Tines, a cybersecurity startup that helps enterprise security teams automate repetitive workflows, has added a further $11 million to its series A funding round. The company had initially announced a $4.1 million series A investment six weeks ago, meaning this fresh cash injection takes its total raised in this round to $15.1 million.
The funding extension was spearheaded by Accel, while Index Ventures and Blossom Capital also participated.
Founded out of Dublin in 2018, Tines’ platform enables companies to pre-build what it calls “automation stories” to perform an unlimited number of steps that would normally have to be carried out manually — this could be something such as log and threat intelligence searches, which may help establish whether a security alert requires further action.
For context, most big companies today have a team of security professionals dedicated to detecting and responding to cyberattacks. They will also typically use various smarts to thwart attacks automatically — this could be antivirus software, a firewall, or myriad other third-party tools. But these tools can create a lot of noise and false alarms, which require humans to dig deeper to see what needs further attention.
And that is where Tines is striving to carve out its niche — it’s about automating the manual, resource-intensive steps that comes after an alert is triggered, and is designed to reduce the pressure on human cybersecurity personnel.
How it works
Tines offers a canvas-type storyboard where users can access agent templates to build their automation stories, and which can be combined in any number of ways. Tines also provides pre-built sample agent configurations for common integrations, for example to automatically create a Slack message based on a specific alert, or carry out a search of VirusTotal.
Tines offers six broad agent types:
- Email Agent: sends emails to recipients
- Event Transformation Agent: contains several modes that modify the contents of data collected in a story.

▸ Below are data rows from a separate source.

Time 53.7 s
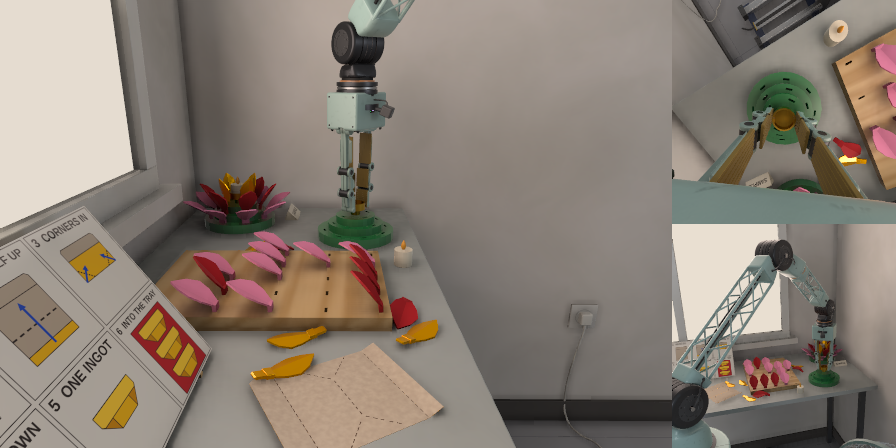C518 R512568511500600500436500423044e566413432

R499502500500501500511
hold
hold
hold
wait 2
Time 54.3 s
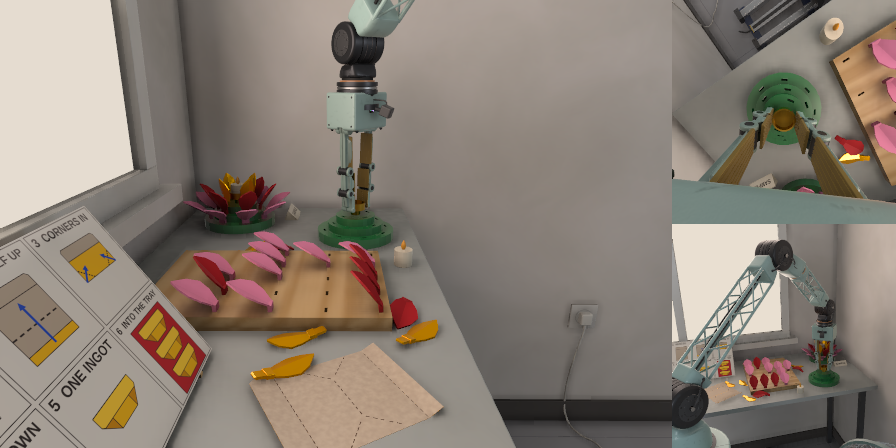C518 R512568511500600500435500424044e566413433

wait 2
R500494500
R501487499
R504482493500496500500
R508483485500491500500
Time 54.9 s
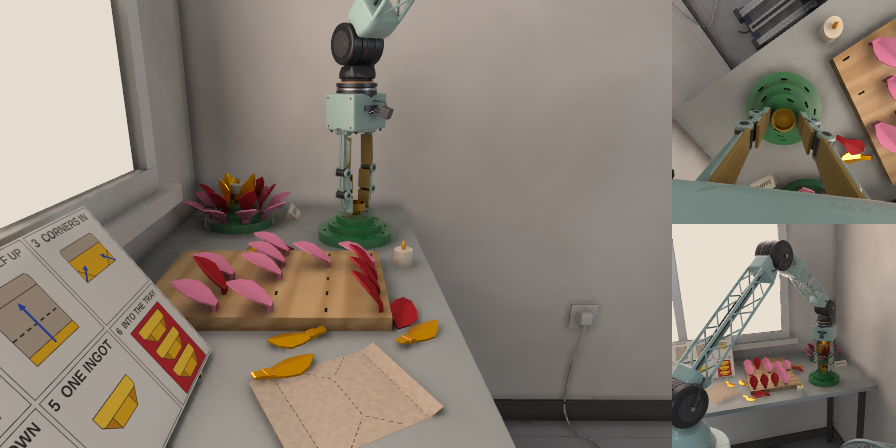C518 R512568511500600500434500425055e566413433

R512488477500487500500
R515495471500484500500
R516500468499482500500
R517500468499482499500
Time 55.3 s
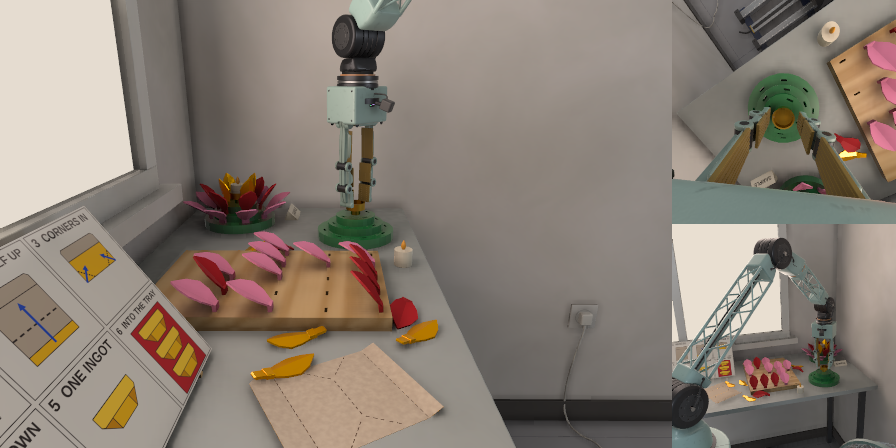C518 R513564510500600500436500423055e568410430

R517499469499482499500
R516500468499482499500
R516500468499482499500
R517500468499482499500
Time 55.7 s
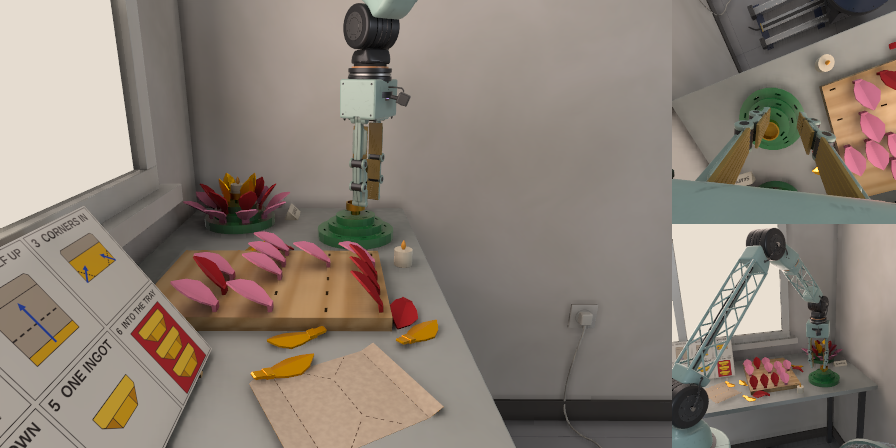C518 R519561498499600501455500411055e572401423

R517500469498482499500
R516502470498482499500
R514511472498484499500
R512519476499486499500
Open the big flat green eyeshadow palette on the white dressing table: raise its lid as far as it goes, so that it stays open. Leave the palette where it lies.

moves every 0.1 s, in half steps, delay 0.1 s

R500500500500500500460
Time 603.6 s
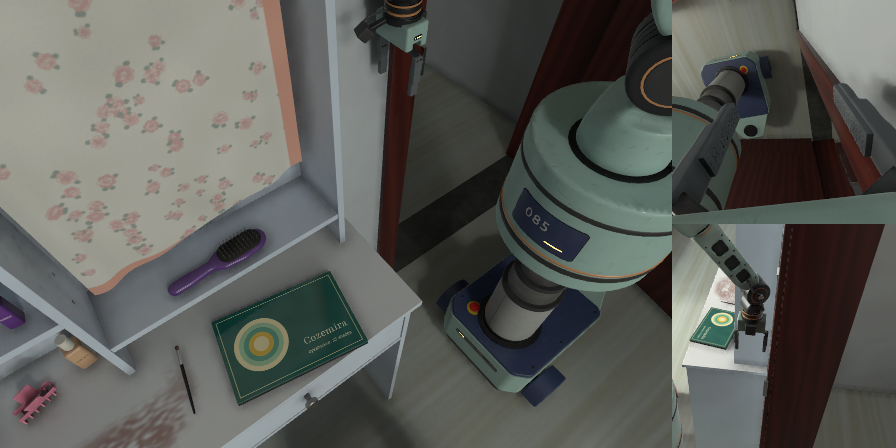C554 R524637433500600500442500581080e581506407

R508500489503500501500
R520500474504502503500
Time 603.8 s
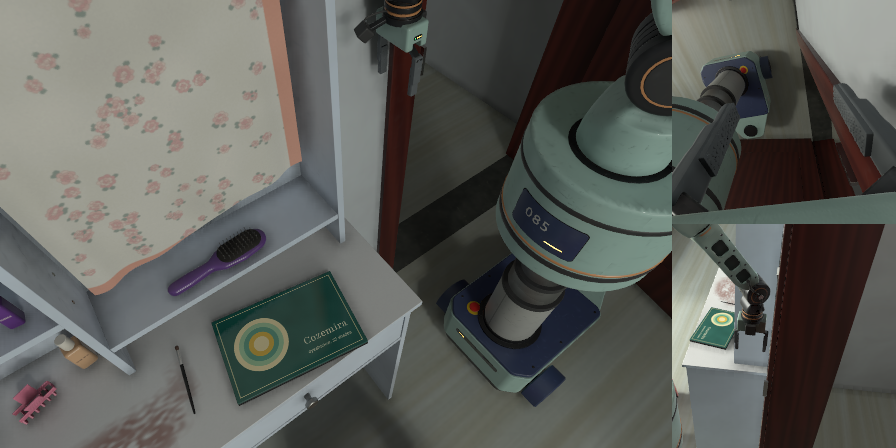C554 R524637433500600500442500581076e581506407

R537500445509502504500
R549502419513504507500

- HTTP Request Agent: makes and receive requests to other tools’ APIs
- IMAP Agent: monitors an email inbox
- Trigger Agent: makes decisions based on the information already collected in a story by previous agents
- Webhook Agent: allows external tools (e.g. GitHub, Jira, and Splunk) to send data to Tines
It’s worth noting that each agent can be configured to work in slightly different ways, meaning that there can effectively be hundreds of agents working together. The webhook agent can be connected to GitHub, for example, to be alerted whenever a change is made to a repository, and then several event transformation agents can be created to check for different types of data (passwords, email addresses, API keys, etc), and then separate HTTP request agents can be set up to contact the repository owner and the on-call engineer through their preferred mode of communication.

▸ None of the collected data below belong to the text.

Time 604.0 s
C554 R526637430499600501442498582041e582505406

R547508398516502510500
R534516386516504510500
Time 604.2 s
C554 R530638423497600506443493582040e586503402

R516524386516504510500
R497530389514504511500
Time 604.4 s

In many ways, Tines is a little like IFTTT (If This Then That) for enterprise cybersecurity. It is entirely customizable and can be used to create security-focused chatbots, respond to phishing emails, run vulnerability scans, contact on-call engineers automatically in the event of a security alert, and even on-board new employees.
“The analogy we sometimes use is that of a carpenter who has a toolkit with a hammer, a saw, a drill, chisel, etc,” cofounder Eoin Hinchy told VentureBeat. “Regardless of the job — building a roof or making a table — they’ll just use those tools in slightly different ways.”
Tines’ core selling point is that its software agents are designed to be easily configurable, with no coding experience. There are other similar platforms out there, of course, such as security orchestration and automation platform Phantom, which Splunk bought for $350 million last year.
However, Tines said a major differentiator for its platform is that it can be integrated anywhere with minimal fuss — it doesn’t require pre-built integrations to interact with third-party systems and services, and plays nice with any tool that has an API. By contrast, many similar automation tools out there are limited to a set number of integrations that have been pre-built by the software maker’s engineers. If customers want to do anything more, they would need to ask the software vendor to build something, or use internal resources to figure out a workaround.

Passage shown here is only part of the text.